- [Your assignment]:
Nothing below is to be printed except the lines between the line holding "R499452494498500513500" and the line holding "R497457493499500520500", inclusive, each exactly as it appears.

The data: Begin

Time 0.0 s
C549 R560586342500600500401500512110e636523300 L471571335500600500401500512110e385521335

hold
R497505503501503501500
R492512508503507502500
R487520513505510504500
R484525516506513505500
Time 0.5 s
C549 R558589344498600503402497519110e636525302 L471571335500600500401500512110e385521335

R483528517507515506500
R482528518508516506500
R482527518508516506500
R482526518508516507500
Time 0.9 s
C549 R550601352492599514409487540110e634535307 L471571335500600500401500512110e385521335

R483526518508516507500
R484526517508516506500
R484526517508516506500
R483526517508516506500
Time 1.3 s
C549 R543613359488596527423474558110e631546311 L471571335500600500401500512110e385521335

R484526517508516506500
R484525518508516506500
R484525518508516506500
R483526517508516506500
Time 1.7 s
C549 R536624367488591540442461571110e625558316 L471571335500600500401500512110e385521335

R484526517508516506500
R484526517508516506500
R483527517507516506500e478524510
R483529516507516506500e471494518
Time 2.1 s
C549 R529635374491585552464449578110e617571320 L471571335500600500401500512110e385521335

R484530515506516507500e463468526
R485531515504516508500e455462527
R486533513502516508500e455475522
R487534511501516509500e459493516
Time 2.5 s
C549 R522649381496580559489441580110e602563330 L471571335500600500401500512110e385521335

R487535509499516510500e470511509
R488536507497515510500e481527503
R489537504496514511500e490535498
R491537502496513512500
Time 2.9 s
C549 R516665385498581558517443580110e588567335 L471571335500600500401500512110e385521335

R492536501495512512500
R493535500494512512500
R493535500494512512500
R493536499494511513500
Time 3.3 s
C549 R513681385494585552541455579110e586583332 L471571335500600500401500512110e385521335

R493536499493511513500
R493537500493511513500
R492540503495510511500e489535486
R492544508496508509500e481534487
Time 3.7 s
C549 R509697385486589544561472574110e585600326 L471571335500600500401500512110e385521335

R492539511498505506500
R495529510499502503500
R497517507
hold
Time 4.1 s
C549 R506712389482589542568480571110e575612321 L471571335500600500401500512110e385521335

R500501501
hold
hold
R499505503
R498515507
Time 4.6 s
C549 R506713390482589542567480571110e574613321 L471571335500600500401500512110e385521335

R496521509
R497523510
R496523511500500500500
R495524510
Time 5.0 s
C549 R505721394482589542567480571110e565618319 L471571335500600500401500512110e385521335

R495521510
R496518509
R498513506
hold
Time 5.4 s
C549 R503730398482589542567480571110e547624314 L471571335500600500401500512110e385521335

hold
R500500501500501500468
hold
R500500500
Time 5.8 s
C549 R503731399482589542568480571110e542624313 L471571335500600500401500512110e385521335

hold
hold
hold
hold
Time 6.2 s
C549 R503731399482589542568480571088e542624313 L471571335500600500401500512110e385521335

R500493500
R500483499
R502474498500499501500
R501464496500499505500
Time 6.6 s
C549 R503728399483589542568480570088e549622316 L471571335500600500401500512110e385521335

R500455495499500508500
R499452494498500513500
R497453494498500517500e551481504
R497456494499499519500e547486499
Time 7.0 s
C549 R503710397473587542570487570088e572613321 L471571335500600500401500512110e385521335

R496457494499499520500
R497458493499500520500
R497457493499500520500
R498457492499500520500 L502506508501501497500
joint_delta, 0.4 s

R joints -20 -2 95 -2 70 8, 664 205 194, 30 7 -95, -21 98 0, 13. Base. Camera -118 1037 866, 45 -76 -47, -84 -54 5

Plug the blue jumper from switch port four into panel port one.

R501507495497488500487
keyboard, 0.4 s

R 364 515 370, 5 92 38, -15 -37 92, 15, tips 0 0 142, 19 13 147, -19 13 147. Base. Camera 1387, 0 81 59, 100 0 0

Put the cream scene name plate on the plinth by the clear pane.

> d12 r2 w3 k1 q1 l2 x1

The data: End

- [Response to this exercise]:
R499452494498500513500
R497453494498500517500e551481504
R497456494499499519500e547486499
Time 7.0 s
C549 R503710397473587542570487570088e572613321 L471571335500600500401500512110e385521335

R496457494499499520500
R497458493499500520500
R497457493499500520500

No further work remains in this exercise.